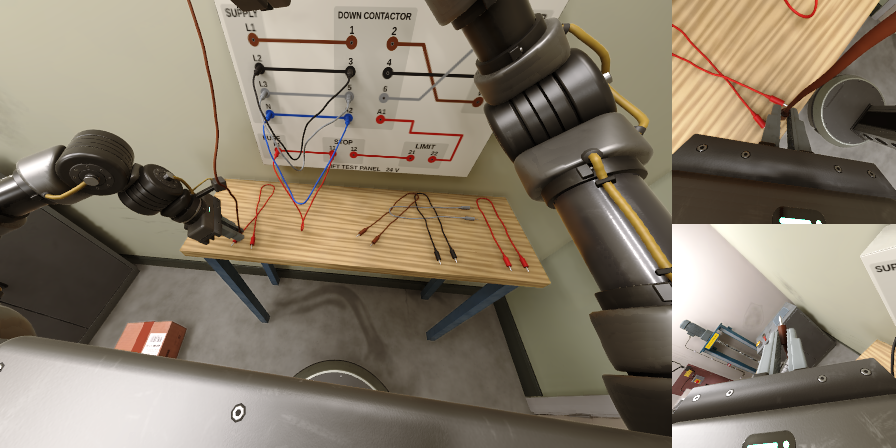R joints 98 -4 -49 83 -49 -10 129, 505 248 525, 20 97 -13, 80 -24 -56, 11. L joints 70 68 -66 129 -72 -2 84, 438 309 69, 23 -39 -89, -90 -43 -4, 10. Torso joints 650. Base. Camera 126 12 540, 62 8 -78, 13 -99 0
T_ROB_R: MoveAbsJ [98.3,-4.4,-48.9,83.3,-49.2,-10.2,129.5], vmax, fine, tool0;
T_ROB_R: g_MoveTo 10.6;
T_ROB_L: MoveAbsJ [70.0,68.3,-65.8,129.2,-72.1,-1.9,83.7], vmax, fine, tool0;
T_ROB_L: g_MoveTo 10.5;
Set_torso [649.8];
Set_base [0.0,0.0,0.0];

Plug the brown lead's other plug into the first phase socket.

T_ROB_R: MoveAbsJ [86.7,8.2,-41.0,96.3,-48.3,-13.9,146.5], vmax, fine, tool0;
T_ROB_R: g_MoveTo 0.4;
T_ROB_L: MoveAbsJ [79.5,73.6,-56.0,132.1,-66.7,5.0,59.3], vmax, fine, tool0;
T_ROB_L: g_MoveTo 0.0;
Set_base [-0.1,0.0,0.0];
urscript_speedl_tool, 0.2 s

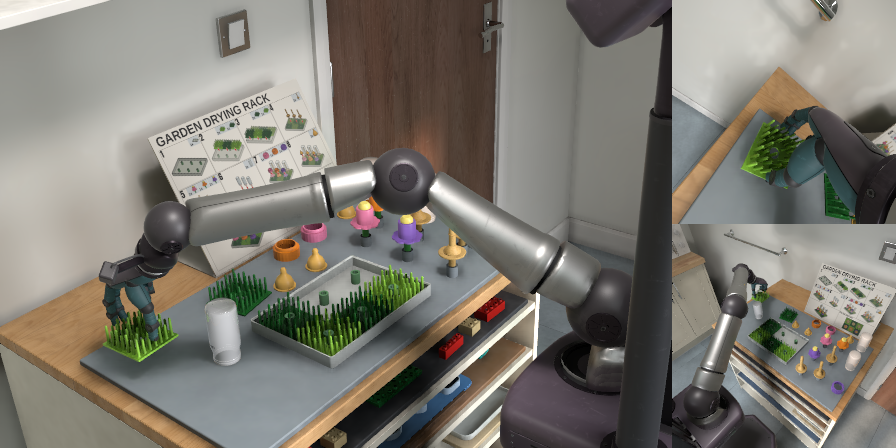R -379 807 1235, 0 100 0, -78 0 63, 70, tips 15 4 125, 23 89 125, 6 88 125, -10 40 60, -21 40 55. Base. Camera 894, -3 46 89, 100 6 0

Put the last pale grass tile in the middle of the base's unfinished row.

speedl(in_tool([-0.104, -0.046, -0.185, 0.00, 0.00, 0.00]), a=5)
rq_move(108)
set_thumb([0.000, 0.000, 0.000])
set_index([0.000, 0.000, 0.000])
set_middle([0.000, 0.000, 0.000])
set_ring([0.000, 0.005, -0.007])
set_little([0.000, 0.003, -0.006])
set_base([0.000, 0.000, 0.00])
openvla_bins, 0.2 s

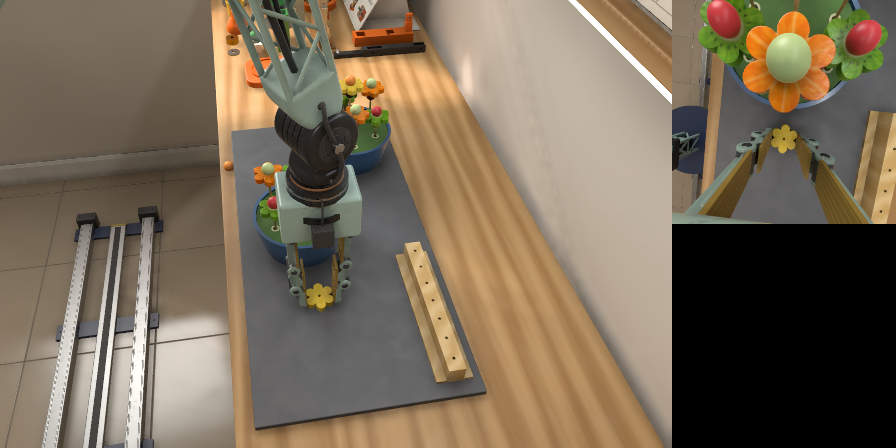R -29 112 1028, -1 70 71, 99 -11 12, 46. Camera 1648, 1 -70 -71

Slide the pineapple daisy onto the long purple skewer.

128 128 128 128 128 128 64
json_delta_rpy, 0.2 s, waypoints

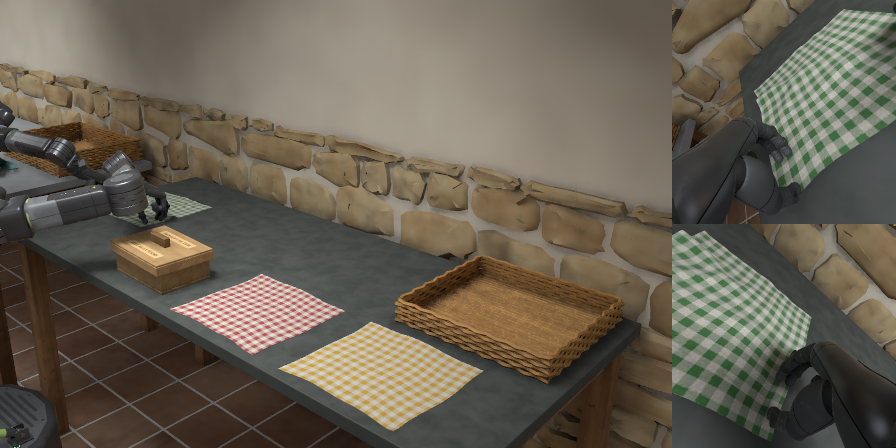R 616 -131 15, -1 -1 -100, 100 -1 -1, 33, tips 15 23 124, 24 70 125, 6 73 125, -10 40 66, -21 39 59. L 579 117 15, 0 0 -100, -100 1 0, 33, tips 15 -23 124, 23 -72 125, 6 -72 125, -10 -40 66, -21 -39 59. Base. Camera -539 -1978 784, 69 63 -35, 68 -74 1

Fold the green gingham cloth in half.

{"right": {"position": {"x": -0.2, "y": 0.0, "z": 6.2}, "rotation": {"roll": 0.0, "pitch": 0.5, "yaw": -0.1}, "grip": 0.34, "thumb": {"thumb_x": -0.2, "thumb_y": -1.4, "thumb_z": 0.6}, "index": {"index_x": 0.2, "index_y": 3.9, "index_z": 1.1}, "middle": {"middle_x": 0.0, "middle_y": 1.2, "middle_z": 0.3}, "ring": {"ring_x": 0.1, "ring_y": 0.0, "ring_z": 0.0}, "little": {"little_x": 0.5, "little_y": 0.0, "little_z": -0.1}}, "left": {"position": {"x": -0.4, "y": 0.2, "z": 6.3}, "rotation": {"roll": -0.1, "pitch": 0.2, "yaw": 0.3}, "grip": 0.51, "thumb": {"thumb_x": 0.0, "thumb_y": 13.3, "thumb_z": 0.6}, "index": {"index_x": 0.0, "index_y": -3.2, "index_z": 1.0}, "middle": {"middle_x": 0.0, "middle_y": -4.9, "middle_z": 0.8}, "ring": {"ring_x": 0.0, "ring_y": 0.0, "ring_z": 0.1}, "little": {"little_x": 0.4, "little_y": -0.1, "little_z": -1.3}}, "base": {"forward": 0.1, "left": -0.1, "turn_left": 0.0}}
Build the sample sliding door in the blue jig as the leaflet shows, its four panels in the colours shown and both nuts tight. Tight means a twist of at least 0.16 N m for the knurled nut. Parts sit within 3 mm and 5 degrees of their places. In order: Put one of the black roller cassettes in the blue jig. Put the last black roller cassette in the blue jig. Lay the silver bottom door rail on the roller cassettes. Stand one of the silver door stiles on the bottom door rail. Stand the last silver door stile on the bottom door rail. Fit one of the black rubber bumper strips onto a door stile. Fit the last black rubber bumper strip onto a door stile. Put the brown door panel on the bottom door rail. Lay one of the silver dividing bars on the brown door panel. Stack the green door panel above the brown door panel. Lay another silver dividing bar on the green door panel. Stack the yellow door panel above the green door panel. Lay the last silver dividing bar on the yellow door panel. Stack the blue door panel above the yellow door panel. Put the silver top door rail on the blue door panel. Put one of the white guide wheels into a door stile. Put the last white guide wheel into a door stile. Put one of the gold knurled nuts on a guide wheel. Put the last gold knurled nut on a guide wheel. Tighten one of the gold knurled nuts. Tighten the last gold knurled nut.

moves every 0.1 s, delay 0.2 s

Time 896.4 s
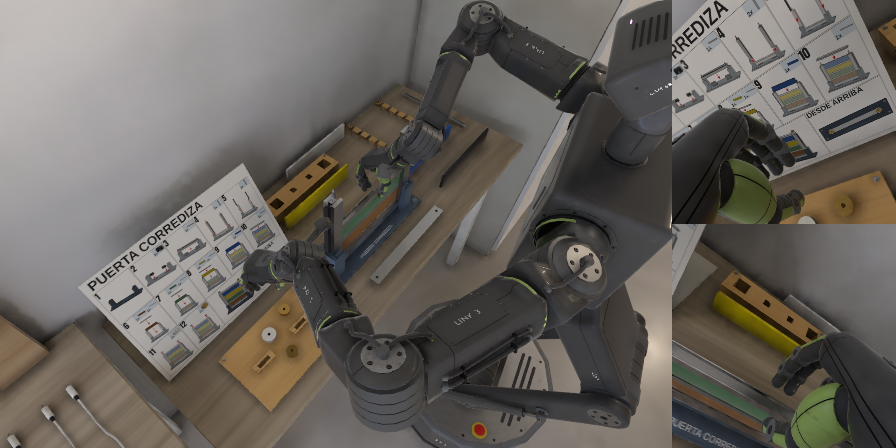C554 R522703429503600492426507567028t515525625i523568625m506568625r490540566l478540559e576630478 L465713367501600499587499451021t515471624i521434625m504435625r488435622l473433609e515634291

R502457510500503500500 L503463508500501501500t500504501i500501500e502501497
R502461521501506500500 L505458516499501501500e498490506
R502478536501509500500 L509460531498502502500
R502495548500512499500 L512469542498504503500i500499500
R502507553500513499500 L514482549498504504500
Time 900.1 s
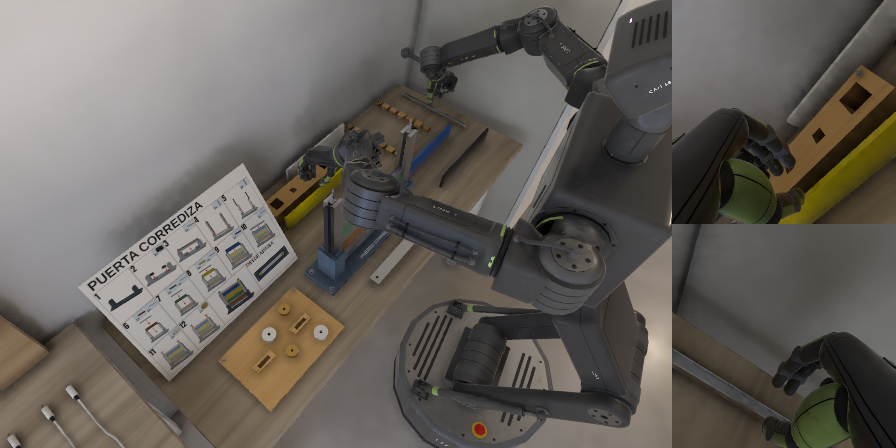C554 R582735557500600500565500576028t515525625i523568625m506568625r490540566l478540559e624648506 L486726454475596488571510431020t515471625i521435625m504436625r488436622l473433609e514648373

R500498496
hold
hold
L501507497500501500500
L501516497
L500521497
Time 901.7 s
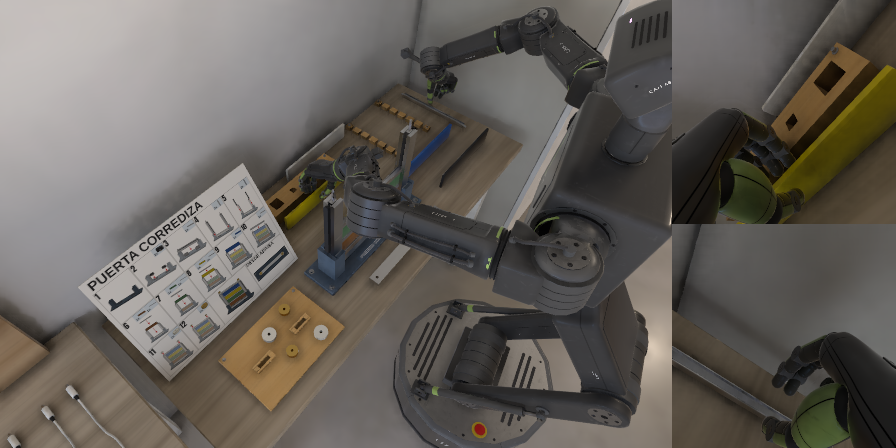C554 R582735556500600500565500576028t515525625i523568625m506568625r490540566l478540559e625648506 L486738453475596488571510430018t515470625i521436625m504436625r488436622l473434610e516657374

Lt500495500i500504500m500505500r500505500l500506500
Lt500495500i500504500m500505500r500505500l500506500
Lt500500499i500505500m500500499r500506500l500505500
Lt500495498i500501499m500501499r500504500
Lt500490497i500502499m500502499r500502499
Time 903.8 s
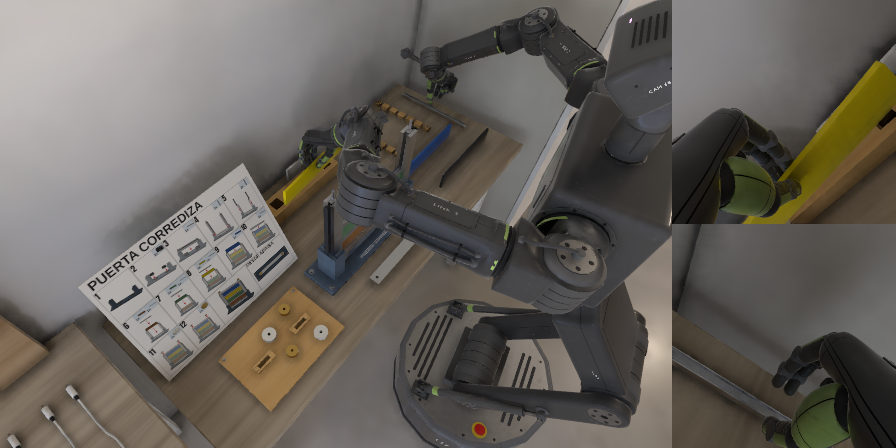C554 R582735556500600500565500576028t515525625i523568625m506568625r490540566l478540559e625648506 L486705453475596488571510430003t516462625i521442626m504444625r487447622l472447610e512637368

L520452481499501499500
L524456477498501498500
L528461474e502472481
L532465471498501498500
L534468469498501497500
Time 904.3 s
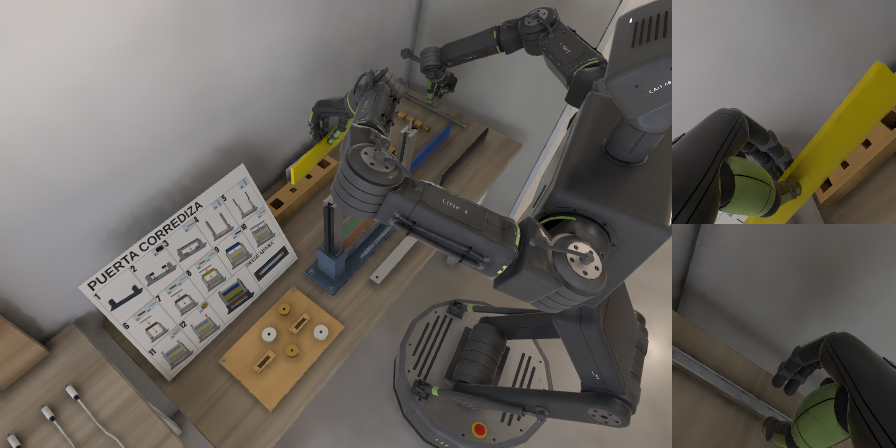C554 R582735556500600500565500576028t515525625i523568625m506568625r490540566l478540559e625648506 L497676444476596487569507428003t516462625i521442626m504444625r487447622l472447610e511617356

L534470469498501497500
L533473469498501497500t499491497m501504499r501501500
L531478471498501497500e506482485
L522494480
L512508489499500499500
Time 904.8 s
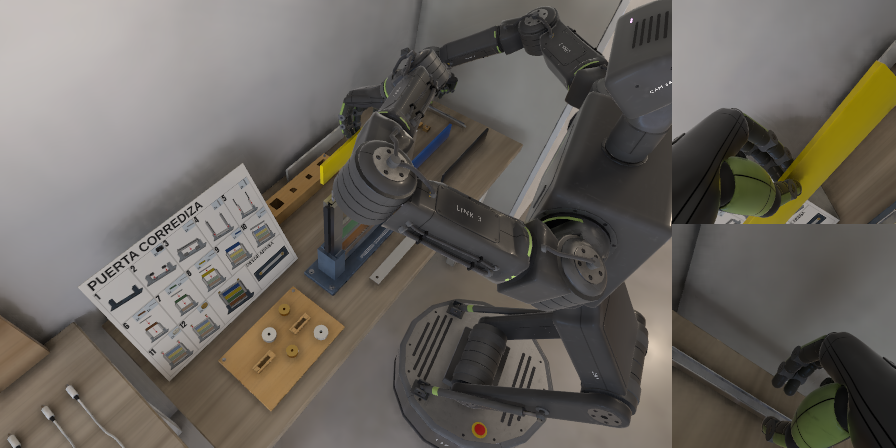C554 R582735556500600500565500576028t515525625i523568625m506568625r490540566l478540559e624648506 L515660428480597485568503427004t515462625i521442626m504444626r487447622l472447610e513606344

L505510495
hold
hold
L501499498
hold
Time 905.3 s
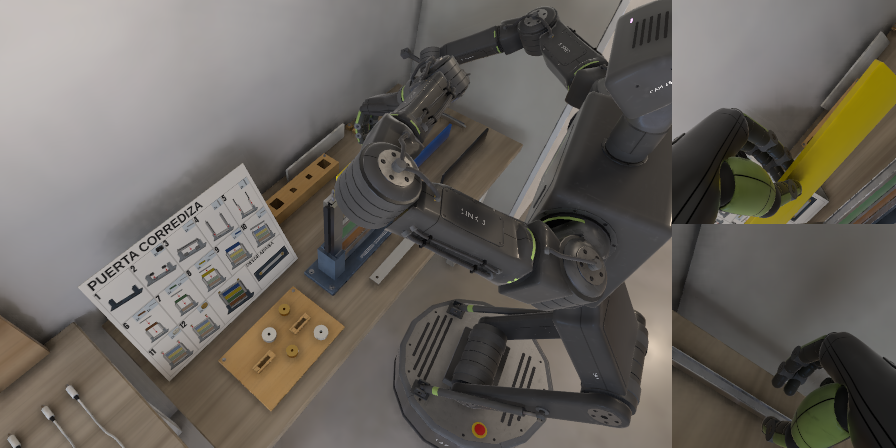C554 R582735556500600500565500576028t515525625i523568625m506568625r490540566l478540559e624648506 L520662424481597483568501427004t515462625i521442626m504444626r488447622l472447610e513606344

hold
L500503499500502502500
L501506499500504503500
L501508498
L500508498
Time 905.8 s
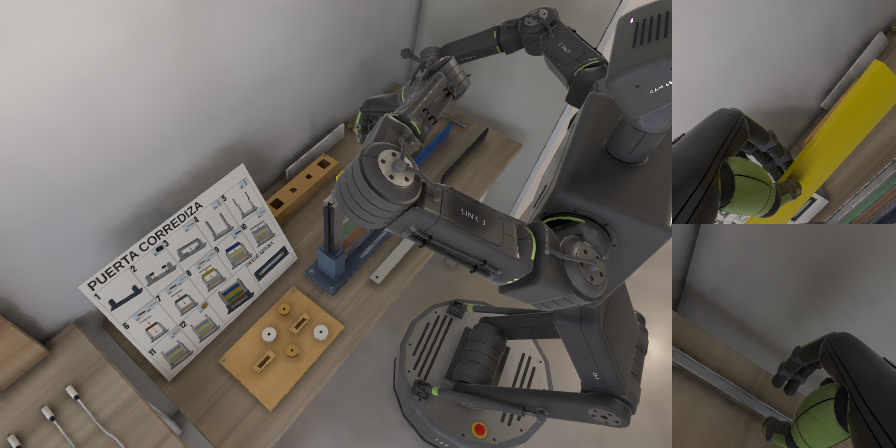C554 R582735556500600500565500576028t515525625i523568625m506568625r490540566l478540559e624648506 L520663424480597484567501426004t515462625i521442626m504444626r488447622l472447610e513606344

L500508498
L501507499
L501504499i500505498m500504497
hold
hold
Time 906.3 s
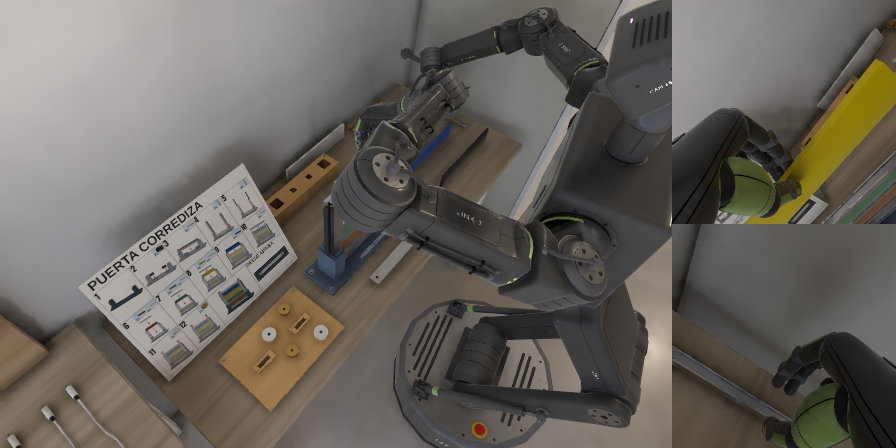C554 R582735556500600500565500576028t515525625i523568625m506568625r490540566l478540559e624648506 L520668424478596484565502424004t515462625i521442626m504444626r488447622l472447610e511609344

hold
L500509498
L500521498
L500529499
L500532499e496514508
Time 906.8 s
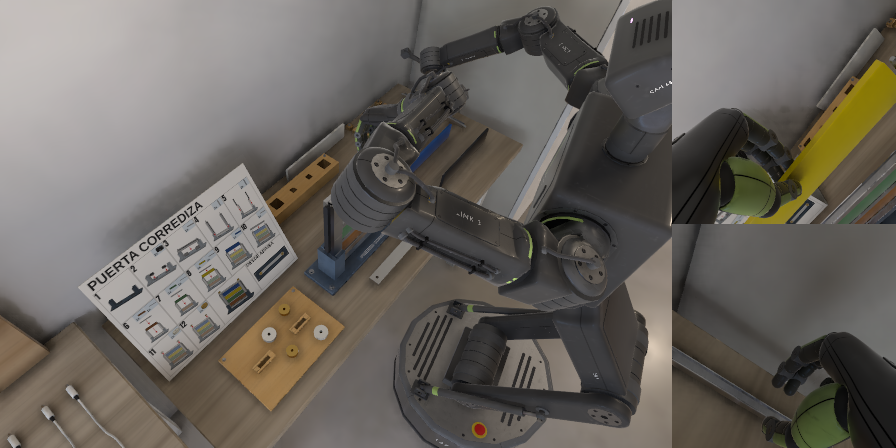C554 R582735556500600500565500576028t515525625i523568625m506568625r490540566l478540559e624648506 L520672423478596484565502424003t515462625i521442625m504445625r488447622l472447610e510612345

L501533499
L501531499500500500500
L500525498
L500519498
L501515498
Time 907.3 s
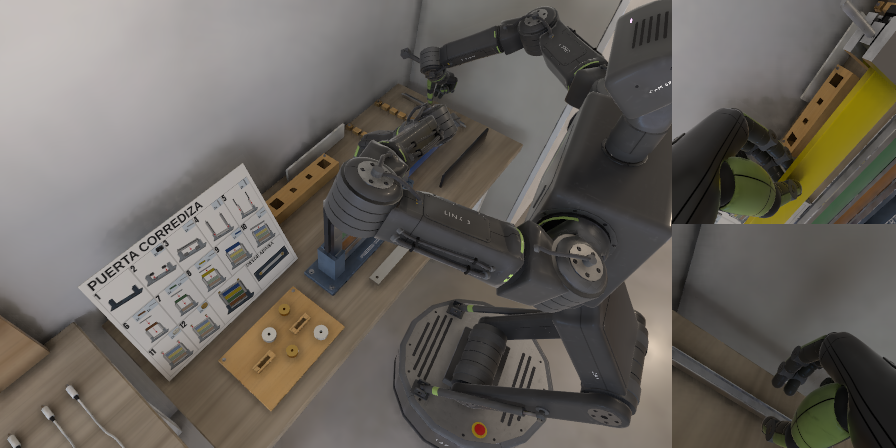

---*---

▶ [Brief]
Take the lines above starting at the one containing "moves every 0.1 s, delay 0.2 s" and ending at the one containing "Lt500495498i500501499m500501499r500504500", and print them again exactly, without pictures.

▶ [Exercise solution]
moves every 0.1 s, delay 0.2 s

Time 896.4 s
C554 R522703429503600492426507567028t515525625i523568625m506568625r490540566l478540559e576630478 L465713367501600499587499451021t515471624i521434625m504435625r488435622l473433609e515634291

R502457510500503500500 L503463508500501501500t500504501i500501500e502501497
R502461521501506500500 L505458516499501501500e498490506
R502478536501509500500 L509460531498502502500
R502495548500512499500 L512469542498504503500i500499500
R502507553500513499500 L514482549498504504500
Time 900.1 s
C554 R582735557500600500565500576028t515525625i523568625m506568625r490540566l478540559e624648506 L486726454475596488571510431020t515471625i521435625m504436625r488436622l473433609e514648373

R500498496
hold
hold
L501507497500501500500
L501516497
L500521497
Time 901.7 s
C554 R582735556500600500565500576028t515525625i523568625m506568625r490540566l478540559e625648506 L486738453475596488571510430018t515470625i521436625m504436625r488436622l473434610e516657374

Lt500495500i500504500m500505500r500505500l500506500
Lt500495500i500504500m500505500r500505500l500506500
Lt500500499i500505500m500500499r500506500l500505500
Lt500495498i500501499m500501499r500504500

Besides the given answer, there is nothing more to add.